ステゴサウルス

今の学説ではどうなっているのか判りませんが、僕が子どもの頃、ステゴサウルスは、身体に対して脳が小さく未発達で、尻尾の方が捕食者に食われ始めていても、まだ痛みも、つまり危機感も認識できなかったのでは といわれていました(どなたかの仮説でしょうけれど)。

前の大戦、その敗戦前夜の市井を描写したドキュメントに遭遇するたびに、僕は、このステゴサウルスの話しを思いだします。

1945年の4月20日(つまり、すでに各都市で空襲が激化し、東京の下町は一晩で10万人が亡くなったという大空襲に襲われた後)。当時のジャーナリストで批評家の清沢 洌は日記にこう書き記しています。

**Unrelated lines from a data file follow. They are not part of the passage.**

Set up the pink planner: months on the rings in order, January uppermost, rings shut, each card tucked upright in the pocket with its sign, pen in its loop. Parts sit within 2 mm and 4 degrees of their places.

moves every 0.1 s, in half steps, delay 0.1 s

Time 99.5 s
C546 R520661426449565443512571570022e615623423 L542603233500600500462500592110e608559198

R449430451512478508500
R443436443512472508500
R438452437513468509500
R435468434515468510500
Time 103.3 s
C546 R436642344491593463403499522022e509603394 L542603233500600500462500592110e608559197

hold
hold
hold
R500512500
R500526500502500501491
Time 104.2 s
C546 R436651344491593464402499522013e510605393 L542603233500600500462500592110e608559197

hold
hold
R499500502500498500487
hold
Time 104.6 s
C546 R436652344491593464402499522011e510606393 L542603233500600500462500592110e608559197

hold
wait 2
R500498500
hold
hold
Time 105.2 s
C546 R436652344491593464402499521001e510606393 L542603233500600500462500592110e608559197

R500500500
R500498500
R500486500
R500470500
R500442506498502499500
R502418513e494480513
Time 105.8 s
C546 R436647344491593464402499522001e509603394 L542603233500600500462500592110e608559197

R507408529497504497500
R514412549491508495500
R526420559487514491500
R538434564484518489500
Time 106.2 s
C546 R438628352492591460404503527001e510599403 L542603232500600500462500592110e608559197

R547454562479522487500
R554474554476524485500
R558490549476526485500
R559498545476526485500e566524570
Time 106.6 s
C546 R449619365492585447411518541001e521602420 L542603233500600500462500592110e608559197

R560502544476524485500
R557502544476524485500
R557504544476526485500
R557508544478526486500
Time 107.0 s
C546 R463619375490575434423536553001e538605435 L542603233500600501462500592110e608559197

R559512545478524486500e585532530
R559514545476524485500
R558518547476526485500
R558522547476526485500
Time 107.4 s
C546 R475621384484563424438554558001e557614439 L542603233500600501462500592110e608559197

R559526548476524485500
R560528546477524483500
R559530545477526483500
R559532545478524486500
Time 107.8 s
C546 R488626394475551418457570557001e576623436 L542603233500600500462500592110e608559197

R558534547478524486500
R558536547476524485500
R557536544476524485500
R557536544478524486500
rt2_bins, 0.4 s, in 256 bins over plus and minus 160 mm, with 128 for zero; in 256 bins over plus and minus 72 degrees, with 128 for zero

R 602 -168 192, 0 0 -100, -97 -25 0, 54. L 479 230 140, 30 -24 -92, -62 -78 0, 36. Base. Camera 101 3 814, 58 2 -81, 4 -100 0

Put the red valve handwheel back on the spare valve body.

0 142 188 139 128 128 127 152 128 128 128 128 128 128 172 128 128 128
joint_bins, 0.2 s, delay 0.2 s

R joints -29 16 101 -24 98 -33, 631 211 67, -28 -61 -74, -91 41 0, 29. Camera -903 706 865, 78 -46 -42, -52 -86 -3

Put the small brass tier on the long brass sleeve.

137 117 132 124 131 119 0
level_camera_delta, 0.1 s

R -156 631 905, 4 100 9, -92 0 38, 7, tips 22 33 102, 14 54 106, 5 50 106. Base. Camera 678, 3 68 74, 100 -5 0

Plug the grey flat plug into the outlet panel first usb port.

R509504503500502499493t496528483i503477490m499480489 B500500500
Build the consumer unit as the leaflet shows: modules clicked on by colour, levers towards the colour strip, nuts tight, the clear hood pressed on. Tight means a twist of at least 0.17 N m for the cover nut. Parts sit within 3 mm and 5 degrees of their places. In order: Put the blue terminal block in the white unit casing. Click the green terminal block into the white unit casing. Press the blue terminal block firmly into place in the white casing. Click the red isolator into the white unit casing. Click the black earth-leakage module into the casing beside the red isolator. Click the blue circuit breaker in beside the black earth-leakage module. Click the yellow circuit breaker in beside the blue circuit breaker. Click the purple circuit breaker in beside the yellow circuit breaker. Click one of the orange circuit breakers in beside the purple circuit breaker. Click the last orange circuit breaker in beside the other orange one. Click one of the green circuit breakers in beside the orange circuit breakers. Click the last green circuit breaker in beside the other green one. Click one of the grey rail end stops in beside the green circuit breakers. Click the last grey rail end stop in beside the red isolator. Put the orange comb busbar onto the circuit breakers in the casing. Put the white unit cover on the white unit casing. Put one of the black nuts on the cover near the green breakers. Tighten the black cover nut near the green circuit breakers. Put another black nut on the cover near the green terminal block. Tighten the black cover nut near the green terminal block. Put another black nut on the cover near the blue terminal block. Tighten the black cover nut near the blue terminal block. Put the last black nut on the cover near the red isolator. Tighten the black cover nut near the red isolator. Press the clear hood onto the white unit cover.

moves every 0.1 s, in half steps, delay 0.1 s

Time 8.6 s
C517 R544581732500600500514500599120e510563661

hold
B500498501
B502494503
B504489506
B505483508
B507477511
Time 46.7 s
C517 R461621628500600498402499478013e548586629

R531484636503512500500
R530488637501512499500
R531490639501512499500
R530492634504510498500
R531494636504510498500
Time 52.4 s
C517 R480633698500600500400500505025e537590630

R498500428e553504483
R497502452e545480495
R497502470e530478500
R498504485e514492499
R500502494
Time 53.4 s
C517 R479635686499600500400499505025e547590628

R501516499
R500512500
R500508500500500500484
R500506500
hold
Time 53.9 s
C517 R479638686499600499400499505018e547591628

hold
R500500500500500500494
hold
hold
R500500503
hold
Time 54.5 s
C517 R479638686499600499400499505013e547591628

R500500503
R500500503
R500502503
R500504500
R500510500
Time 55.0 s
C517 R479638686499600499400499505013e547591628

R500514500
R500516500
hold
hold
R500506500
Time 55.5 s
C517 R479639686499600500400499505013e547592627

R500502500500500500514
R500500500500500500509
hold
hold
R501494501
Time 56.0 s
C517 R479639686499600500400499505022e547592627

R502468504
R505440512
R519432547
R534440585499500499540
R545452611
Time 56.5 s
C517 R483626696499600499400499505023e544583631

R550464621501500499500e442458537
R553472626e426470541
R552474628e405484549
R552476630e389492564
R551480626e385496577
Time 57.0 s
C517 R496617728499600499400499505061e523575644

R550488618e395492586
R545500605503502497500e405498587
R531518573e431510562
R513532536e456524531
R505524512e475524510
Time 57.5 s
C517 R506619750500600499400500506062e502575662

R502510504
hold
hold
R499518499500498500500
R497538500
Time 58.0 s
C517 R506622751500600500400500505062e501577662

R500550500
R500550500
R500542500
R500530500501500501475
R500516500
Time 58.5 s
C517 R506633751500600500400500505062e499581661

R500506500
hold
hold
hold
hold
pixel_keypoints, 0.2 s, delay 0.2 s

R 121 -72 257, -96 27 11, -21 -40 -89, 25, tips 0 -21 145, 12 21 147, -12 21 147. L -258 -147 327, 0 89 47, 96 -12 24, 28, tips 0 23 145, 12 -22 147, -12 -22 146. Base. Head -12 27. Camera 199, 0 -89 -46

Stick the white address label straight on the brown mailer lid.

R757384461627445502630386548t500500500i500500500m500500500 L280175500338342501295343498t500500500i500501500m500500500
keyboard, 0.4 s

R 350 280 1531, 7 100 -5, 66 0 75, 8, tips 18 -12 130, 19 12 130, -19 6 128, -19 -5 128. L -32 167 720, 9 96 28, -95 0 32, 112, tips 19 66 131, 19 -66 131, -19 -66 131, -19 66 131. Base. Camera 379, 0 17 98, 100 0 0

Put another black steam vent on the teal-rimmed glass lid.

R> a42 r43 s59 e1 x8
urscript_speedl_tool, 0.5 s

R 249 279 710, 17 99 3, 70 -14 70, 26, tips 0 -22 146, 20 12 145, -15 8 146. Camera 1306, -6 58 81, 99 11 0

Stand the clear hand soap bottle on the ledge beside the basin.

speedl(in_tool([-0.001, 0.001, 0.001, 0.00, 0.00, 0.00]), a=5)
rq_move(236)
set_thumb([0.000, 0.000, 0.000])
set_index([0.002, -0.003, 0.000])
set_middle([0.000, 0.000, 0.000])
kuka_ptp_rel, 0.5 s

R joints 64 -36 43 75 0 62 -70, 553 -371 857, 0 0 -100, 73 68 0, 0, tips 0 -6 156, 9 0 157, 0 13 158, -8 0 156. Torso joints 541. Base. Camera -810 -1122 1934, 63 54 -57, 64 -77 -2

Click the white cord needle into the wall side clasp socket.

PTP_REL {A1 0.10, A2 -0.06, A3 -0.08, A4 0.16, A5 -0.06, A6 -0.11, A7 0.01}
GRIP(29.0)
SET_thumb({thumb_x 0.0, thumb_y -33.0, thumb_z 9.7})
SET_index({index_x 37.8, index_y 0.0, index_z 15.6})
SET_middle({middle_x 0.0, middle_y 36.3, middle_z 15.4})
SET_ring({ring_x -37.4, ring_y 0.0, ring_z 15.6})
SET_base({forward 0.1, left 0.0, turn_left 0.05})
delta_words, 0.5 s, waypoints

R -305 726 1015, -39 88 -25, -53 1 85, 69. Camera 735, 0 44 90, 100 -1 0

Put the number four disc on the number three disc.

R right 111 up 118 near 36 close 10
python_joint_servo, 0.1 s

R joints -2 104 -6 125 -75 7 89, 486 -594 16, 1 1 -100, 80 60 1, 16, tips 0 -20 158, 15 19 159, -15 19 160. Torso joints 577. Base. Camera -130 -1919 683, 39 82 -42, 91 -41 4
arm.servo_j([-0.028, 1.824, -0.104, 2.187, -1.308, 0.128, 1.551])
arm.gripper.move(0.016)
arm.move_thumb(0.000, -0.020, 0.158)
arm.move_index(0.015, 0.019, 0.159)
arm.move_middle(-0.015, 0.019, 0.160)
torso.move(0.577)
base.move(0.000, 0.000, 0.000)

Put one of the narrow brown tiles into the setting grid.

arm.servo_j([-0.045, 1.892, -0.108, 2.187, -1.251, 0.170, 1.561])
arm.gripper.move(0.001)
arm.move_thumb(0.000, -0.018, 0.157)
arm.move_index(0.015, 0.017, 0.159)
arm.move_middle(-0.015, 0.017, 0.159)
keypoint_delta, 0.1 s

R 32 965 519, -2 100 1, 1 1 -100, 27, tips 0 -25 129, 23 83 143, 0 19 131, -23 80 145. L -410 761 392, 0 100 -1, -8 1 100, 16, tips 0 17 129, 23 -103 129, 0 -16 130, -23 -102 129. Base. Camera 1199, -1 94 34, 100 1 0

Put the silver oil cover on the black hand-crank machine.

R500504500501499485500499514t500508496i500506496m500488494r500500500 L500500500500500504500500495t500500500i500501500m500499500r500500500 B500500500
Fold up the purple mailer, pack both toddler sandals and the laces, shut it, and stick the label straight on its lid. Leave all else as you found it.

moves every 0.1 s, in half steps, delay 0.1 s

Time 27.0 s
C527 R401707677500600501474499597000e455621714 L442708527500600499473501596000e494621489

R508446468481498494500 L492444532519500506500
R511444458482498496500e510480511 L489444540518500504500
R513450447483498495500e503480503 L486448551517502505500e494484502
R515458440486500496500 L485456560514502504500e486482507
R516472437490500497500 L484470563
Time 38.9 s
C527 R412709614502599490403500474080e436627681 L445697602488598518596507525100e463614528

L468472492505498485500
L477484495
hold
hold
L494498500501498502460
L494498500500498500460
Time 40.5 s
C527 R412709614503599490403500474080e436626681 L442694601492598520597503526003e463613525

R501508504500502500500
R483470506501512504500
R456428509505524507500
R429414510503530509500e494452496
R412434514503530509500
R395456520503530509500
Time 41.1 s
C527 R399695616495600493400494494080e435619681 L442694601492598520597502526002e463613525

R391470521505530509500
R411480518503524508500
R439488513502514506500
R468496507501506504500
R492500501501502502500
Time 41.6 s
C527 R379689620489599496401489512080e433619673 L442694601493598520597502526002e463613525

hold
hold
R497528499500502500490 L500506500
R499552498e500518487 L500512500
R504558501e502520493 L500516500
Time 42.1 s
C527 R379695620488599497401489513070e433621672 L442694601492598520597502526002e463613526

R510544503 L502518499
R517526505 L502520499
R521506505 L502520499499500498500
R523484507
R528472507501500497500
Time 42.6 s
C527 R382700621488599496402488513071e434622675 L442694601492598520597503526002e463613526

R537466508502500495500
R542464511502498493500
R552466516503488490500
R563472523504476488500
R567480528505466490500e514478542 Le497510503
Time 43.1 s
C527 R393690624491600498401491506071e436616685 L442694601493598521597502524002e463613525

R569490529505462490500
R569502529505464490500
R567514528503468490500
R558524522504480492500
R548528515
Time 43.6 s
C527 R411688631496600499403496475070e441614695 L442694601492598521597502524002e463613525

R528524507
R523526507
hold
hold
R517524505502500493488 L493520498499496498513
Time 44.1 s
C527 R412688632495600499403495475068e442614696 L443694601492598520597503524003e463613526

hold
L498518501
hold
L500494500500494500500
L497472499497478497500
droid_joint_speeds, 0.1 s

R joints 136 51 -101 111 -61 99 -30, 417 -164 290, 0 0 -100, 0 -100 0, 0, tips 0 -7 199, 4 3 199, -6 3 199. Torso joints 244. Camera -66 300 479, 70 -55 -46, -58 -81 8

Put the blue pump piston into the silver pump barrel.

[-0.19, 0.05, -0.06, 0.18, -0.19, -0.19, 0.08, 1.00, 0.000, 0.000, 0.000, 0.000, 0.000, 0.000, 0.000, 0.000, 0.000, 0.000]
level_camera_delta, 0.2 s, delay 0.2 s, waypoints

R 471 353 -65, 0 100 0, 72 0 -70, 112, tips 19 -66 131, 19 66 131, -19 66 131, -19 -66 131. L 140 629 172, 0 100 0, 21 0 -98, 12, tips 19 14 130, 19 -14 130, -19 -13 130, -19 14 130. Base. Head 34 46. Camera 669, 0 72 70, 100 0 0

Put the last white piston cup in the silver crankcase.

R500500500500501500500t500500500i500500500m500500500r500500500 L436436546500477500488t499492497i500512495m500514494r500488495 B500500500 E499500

沖縄戦が景気がいいというので各方面楽観説続出。株もグッと高い。沖縄の敵が無条件降伏をしたという説を僕も聞き…中には米国が講和を申し込んだというものがある。民衆がいかに無知であるかが分かる。新聞を鵜呑みにしている証拠だ。

青木宏一郎 著「軍国昭和 東京庶民の楽しみ」より

ご承知の通り、実際の沖縄では3月中に激しい空爆と艦砲射撃が行われ、4月に上陸戦が開始されると、5月中旬には、あの「シュガーローフ」の激戦があり、那覇市内は完全に焦土と化し、5月末には日本軍は首里撤退。戦場に取り残された市民は、さらに集団自決などの悲劇に巻き込まれていきます(脚をやられて動けなくなって、目の前で亡くなった肉親が腐っていく様を見ているしかなかったという方のお話しをうかがったことがあります)。
つまり、実際には、沖縄戦に一時的にでも「景気がいい」という状況はありませんでした。6月末、沖縄戦での組織的な抵抗は終了しますが、その6月17日、浅草を訪れた作家の高見順は、こう書いています。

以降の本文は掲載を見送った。